Meloni è stata anche ospite sulla sua terrazza con vista su piazza di Spagna (durante quella stessa festa l’ex ad Carlo Fuortes aveva tentato di accreditarsi con lei senza successo). Vespa ha lo standing e la carriera alle spalle per permettersi di fare a meno dell’intermediazione di Rossi.
Se dunque Vespa è blindato per il suo curriculum e i rapporti consolidati con chi conta nella Rai di Meloni (per un’eventuale successione qualcuno tira in ballo Monica Maggioni o Francesco Giorgino, ma è un discorso più che embrionale), a fronte di un ritorno di un peso massimo come Giletti a viale Mazzini ci sono altri talenti che iniziano a preoccuparsi per il futuro.
Il timore
Dai prossimi palinsesti potrebbero infatti scomparire anche nomi non necessariamente schierati all’opposizione. Dopo l’esodo dei volti di riferimento del pubblico di centrosinistra, in Rai viene segnalata una certa tensione anche tra i volti dell’intrattenimento (e i loro agenti) che chiedono conferme e certezze che Sergio in questo momento non può fornire, essendo in scadenza: il timore (che non ha colore politico) è quello di essere prevaricati dai nomi graditi alla maggioranza, anche a fronte di talento e seguito maggiori.

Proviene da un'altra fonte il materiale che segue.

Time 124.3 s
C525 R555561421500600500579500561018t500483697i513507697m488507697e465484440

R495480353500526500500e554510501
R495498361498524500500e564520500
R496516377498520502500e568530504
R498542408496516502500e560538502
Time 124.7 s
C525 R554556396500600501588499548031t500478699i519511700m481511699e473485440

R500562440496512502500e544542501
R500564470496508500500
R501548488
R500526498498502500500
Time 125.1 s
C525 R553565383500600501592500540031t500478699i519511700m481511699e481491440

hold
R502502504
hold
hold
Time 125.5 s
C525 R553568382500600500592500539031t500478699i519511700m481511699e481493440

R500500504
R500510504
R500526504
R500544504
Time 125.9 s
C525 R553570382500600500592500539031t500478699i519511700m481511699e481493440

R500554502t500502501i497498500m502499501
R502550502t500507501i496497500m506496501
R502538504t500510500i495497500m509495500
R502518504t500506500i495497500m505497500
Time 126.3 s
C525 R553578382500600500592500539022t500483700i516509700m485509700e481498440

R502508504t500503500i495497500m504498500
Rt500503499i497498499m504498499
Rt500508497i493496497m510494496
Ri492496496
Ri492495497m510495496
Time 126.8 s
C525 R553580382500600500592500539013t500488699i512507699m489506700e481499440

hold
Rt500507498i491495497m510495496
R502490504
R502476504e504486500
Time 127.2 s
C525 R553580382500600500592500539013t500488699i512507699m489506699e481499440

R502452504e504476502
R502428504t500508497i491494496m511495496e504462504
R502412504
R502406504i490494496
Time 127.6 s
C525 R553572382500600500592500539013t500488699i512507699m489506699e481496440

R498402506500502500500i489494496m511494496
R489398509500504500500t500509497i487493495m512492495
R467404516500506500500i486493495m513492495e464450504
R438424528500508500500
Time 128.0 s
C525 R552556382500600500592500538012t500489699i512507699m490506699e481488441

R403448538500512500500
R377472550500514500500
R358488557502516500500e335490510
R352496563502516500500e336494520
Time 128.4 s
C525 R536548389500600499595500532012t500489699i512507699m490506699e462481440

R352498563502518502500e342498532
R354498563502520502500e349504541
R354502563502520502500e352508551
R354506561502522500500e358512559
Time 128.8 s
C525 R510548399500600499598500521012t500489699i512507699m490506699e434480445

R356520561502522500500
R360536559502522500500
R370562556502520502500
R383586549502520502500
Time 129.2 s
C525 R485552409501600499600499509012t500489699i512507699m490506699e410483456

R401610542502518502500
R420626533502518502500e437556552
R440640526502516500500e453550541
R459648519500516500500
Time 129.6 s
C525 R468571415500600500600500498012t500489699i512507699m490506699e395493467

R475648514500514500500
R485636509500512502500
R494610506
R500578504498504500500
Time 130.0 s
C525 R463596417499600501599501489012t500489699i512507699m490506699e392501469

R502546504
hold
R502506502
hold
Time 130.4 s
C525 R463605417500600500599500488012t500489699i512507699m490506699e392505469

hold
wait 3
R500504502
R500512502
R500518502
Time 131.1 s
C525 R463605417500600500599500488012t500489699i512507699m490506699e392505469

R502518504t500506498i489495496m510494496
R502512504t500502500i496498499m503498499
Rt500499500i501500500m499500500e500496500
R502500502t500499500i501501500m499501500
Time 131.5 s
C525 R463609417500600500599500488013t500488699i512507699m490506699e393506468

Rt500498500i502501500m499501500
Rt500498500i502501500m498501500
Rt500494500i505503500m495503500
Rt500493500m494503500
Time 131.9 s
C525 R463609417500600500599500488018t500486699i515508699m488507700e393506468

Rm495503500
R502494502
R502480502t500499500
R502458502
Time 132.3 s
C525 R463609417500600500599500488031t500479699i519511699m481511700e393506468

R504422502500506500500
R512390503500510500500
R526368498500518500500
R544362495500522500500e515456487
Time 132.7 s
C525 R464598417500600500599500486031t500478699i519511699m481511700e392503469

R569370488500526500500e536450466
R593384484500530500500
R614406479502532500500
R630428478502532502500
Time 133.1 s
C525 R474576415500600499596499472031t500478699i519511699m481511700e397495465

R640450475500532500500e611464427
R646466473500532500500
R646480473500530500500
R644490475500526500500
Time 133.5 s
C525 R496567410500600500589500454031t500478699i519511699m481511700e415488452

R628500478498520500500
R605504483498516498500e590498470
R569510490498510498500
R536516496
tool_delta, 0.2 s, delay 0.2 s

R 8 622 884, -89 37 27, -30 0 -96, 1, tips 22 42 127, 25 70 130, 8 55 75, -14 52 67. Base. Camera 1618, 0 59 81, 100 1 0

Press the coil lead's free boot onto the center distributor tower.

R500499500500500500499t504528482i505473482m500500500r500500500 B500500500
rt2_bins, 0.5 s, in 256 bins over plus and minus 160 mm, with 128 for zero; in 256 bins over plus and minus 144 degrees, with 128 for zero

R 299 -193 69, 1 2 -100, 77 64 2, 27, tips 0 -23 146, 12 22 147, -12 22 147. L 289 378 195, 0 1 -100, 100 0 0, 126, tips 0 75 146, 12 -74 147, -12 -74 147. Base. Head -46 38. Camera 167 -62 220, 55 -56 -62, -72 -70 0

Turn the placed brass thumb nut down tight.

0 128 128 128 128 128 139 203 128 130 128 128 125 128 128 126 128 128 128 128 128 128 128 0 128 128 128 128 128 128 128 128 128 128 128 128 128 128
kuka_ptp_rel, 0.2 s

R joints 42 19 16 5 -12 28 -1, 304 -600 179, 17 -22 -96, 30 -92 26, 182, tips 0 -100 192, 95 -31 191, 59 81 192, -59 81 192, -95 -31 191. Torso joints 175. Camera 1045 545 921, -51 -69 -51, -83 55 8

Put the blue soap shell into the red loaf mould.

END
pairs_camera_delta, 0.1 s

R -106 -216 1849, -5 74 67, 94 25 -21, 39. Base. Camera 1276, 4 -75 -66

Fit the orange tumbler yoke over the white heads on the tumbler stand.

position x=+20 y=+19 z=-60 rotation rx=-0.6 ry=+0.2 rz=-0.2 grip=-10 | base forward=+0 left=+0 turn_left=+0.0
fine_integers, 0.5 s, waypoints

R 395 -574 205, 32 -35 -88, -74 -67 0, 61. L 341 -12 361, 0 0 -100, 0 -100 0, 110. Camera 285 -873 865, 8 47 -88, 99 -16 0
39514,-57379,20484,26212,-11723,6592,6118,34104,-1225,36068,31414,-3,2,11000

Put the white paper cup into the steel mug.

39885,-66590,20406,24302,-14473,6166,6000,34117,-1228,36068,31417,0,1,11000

Ma la povertà di un’azienda che deve conteggiare più addii che nuovi arrivi potrebbe danneggiare anche i vertici di destra, con il rischio di dover riempire i palinsesti di vecchie glorie e nuovi nomi che hanno già dimostrato di non funzionare: uno su tutti, Pino Insegno. Intanto, gli ex continuano a far male: come Fazio, che ha portato Nove a essere la seconda rete più vista dopo Raiuno con l’intervista a Chiara Ferragni.